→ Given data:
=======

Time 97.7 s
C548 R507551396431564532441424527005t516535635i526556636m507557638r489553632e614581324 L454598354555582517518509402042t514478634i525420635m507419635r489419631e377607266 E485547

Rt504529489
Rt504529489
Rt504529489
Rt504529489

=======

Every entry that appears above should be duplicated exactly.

Time 97.7 s
C548 R507551396431564532441424527005t516535635i526556636m507557638r489553632e614581324 L454598354555582517518509402042t514478634i525420635m507419635r489419631e377607266 E485547

Rt504529489
Rt504529489
Rt504529489
Rt504529489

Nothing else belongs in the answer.